An Algorithmic and Social Introduction to Computer Science (CSC-105 2000S)

Describe an algorithm that you think would be useful for the Web.



This might not be very original, but I think that concept of having fields that a user can access and fill out that then return the information to the site author (like your survey) is a good idea. The algorithm that creates these things would have to tell the computer to save the information the user entered, send it in an intelligible form to the author, and clear the fields for the next person to enter text.

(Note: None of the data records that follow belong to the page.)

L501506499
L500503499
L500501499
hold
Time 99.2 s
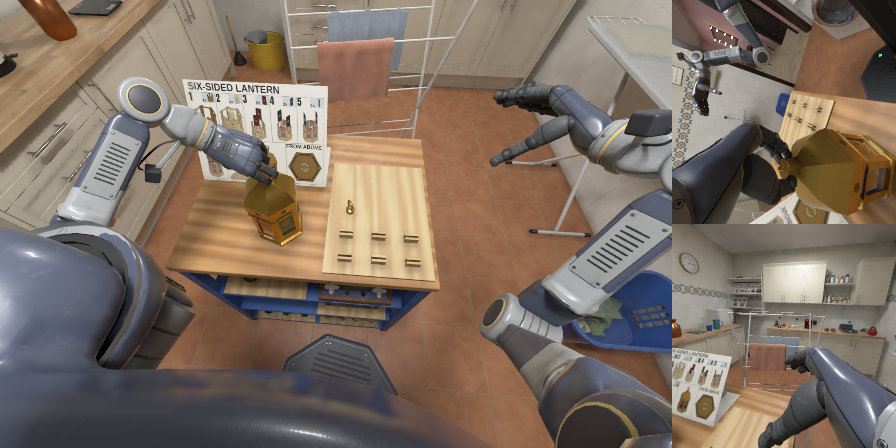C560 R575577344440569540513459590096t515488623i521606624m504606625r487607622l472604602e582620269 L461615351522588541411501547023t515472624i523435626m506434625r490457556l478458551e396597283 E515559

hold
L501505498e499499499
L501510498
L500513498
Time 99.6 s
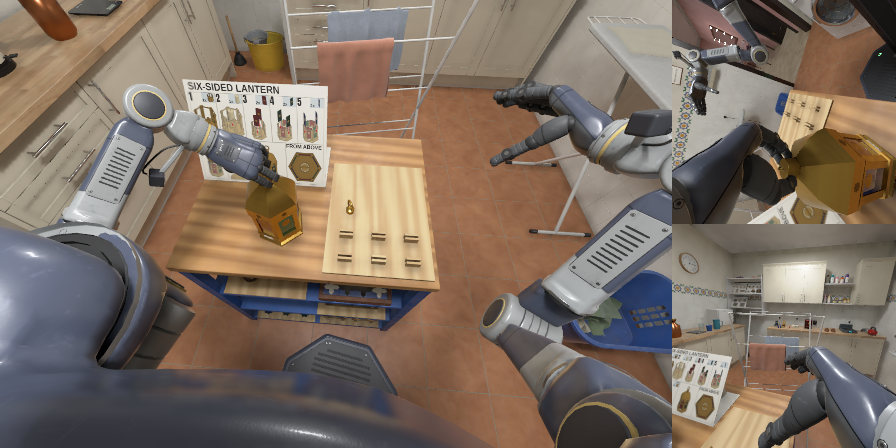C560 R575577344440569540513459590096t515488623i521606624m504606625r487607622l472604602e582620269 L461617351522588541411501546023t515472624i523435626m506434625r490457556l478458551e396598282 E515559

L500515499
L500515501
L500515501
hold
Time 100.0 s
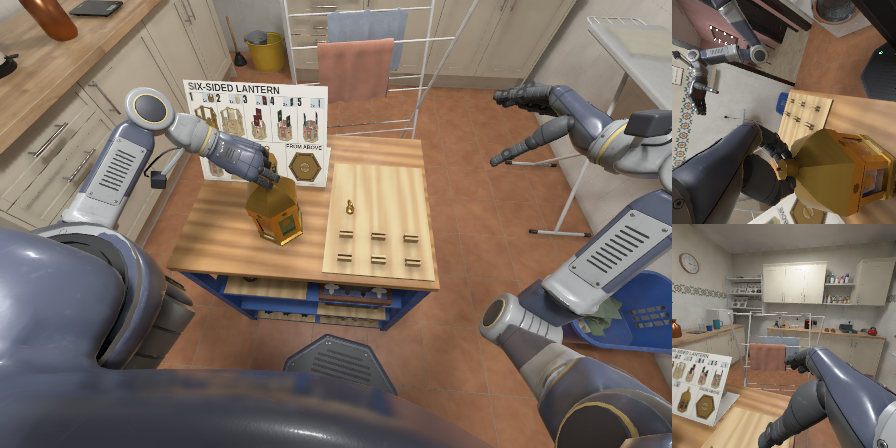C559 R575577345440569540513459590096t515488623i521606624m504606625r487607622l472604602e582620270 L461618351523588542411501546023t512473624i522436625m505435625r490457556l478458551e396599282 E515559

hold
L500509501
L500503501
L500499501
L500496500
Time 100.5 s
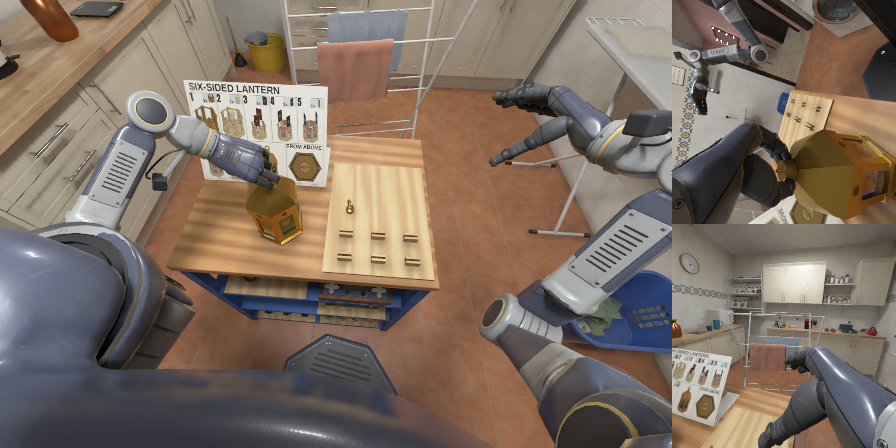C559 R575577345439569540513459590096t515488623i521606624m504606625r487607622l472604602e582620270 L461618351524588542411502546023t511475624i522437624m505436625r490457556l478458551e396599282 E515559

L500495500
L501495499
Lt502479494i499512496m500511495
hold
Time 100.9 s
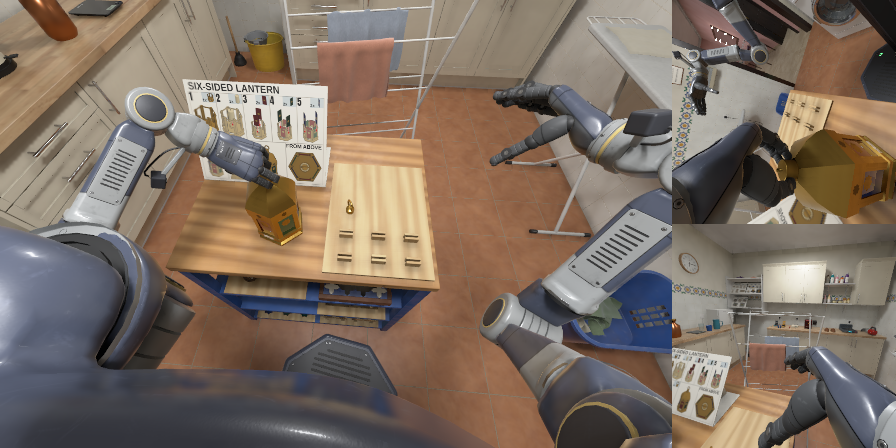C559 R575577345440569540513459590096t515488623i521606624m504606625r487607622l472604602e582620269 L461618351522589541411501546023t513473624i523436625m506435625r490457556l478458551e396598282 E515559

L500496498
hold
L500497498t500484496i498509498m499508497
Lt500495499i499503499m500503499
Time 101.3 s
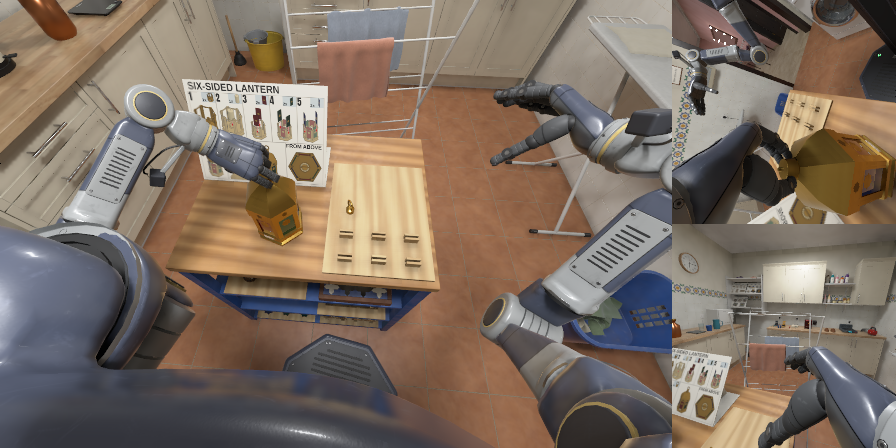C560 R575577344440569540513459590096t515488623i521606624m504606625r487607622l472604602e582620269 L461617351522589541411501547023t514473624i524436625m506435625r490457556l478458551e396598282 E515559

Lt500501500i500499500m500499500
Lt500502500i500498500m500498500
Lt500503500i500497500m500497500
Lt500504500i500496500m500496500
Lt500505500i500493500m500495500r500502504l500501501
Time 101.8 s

well, since i just filed my federal taxes online, i think a really neat algorithm was how all i had to do was fill in all these little boxes with the right numbers and it tallied everything up for me. that's an algorithm, right? because it's a formula. it actually takes the info you input and "computes" or does something with it. this is useful for all parties involved, assuming the algorithms are accurate, because i have to do less work (in the sense of adding and looking up tax tables myself), there is less of a chance of paper being lost (in the mail, on a desk, etc), and i'm assuming the data is then automatically entered for the government! again, less risk of human error. that's funny though, now that i think about it. how we want to minimize human actions because we assume humans are more prone to error. that's probably not necessarily true though, given the fact, as we've seen over and over again in this class, that computers are made and programmed by humans, which makes them inherently susceptible to error as well!

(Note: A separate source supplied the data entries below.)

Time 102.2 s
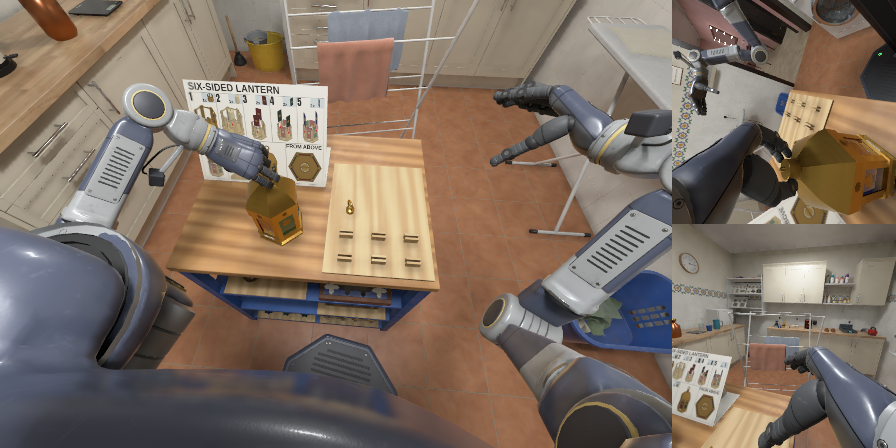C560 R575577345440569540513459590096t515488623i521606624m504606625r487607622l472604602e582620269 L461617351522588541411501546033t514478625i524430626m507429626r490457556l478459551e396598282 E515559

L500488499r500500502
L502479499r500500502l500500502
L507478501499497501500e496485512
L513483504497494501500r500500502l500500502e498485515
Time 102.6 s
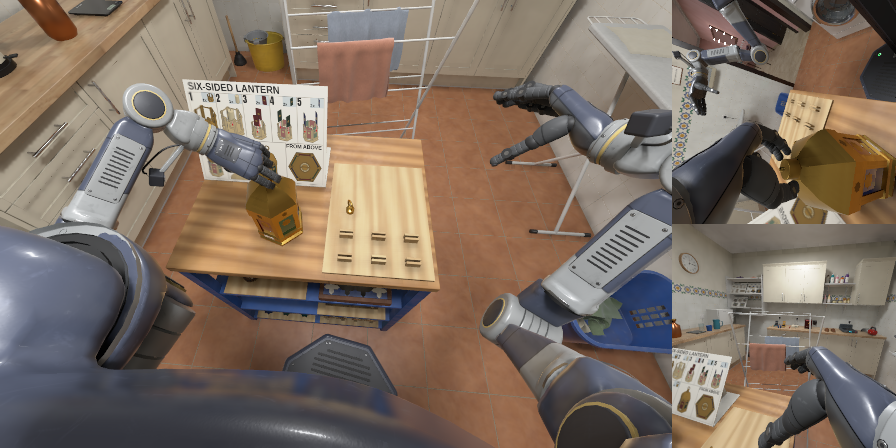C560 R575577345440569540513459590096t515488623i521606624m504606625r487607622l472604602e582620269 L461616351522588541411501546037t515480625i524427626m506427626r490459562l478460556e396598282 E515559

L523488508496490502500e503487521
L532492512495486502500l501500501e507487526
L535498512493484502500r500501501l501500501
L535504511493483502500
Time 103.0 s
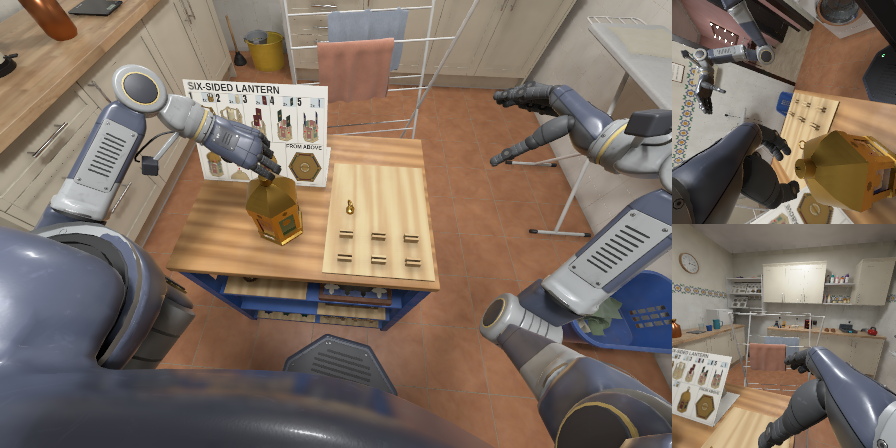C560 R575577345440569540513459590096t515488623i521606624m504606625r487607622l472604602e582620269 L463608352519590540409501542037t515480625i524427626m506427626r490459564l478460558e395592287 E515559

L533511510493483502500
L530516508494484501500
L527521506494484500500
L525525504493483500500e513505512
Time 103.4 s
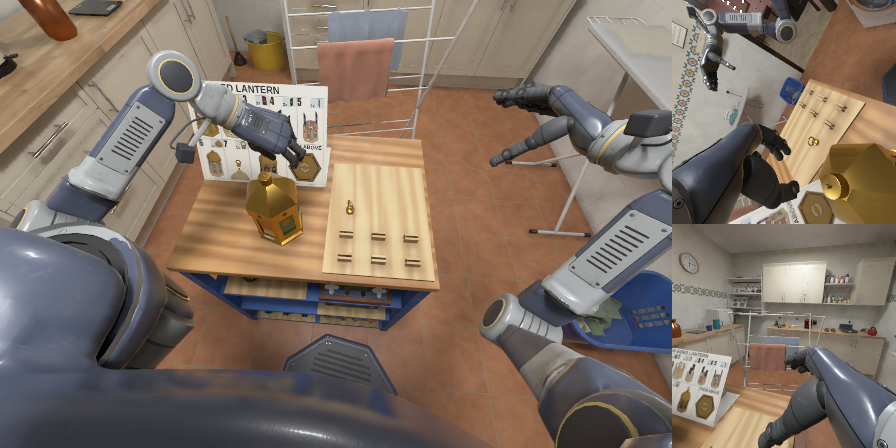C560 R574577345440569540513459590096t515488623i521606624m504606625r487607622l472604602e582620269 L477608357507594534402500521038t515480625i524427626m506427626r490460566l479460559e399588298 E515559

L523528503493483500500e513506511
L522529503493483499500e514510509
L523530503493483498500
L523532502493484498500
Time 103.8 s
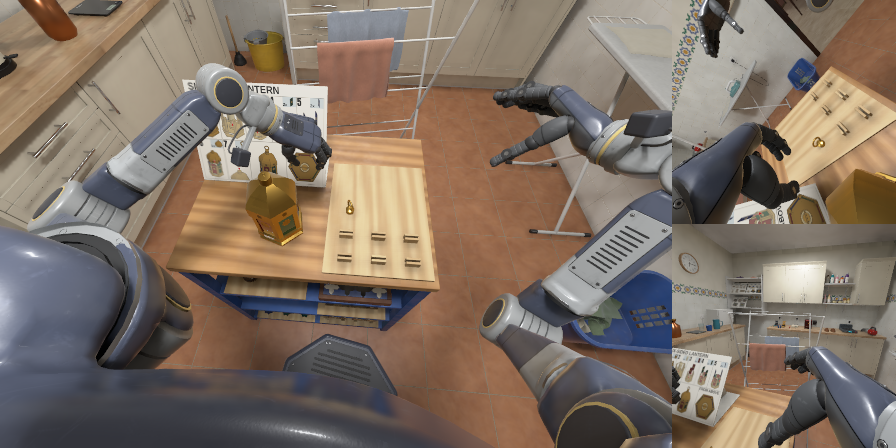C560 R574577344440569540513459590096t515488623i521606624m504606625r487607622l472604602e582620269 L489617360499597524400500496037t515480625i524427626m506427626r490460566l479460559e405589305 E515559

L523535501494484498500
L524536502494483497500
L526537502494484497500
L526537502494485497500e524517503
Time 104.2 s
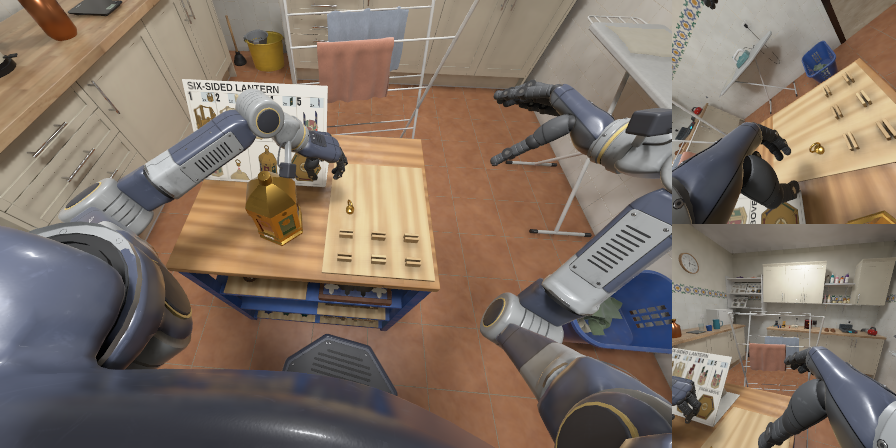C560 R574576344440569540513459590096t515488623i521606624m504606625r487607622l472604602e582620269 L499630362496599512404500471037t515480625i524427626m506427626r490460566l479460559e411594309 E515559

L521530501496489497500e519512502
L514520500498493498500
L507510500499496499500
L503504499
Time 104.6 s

I think that there are several useful algorithms I would like to know about for the web. I am very interested in what you can do with words in the multimedia sense. I would like to be able to write an algorithm for having a word move on the page in a pattern direction when it is opened. [something like move word, ("Hello"), in pattern X.] I would also like to be able to write an algorithm for have a piece of text appear and disappear (fade in/fade out) on a timer. [something like fade word, ("Title"), on timer X (30/min.).>] I suppose this is along the same lines as blinking text, but that effect is annoying and advertisement-like. These aspects would allow a user to create pages with greater visual appeal. Hopefully, I'll get to learn more today, and get to experiment with these types of visual word manipulations using Javascript to code these algorithm ideas.


I was recently logged onto one of those travel websites, and it didn't seem to have a logout button or anything, so I just left the site without logging out. When I happened to go back to the site later, it said "Welcome back, Jeana!" Which was kind of disturbing, because basically anyone could go and access my account (with the exception of credit card info page - the only page that's actually secure). So anyway, because of this, I think that a useful algorithm for the Web would be one that would automatically log you out of a site (if it required logging into, of course) if you left it without doing so.


An algorithm that universally recognized data fields and automatically entered the proper information into those data fields after the user properly entered the information into the algorithm. An example is an application for an internship or job. Most of the questions asked on many different applications are similar.

There could be a master list asking the user to input many different types of information. The user could locate an application, or any other document requiring an input of information, and activate the algorithm. The algorithm would then fill in the missing data on the application from the data input by the user. The algorithm might work: If the value equals names, then enter "Jeff" If the value equals email, then enter ""

Occasionally, there would be a field outside of the information the algorithm and the user would then have to insert that information on a case by case basis. After the application is complete, the algorithm could then scan the data for any data that was entered by the user and could use that information in the future. The algorithm might be: Search for all unknown values, if unknown value is found, add value and input to code of algorithm.


I think an algorithm which is useful for the Web would be creating links on web pages to other pages. In the process of writing and designing a web page, I would include certain World Wide Web addresses that could be connected to from my page. Of course, these links would be related to the material on my page. And that would be in essence, creating hypertext. Also, I would use Java Script to write my algorithm.


I don't know what many of the ins and outs of making this work would be, but I think it would be great to be able to make a servicable program that usually is only available in stand-alone version that can be accessed via the Web, like a spiffy text editor like Word Perfect or MS Word. I think it would be neat to make a program like that and if it could be run with a minimum of resources and a happy medium between fluidity and features. It doesn't necessarily have to be just a word processor, but I think it would also be people who use what we now consider to be "archaic" computers like old 386's who want to be able to do more than just play Solitaire. Just a thought, even if it's not an especially spiffy one...


I think one thing that is becoming more and more important on the web is gathering information about clients. Any place that sells a product needs to do this, and so do countless other web sites and businesses that want to customize their product to fit their customer needs. Thus, information gathering algorithms would be very useful. Yes, they do exist now. That is a good thing, and I think they can be improved upon. I'm not sure if I'm supposed to actually put down an algorithm...and I can't really think of a good example. Maybe if each page - or even the web browser itself - could be personalized, the algorithm would contain instructions that the user helps define in order to create a unique page.


I guess two of the most important aspects of the internet have to do with security and sorting. I imagine that passwords are one of the primary means of maintaining site security, as well as personal privacy. A helpful algorithm would probably be one that served to sort and validate passwords that permit entrance to a site. Especially in instances where money is involved or subscription is required, passwords are essential. An efficient and acccurate way of identifiying corresat passwords and user ID is critical for the maintainence of such endeavors.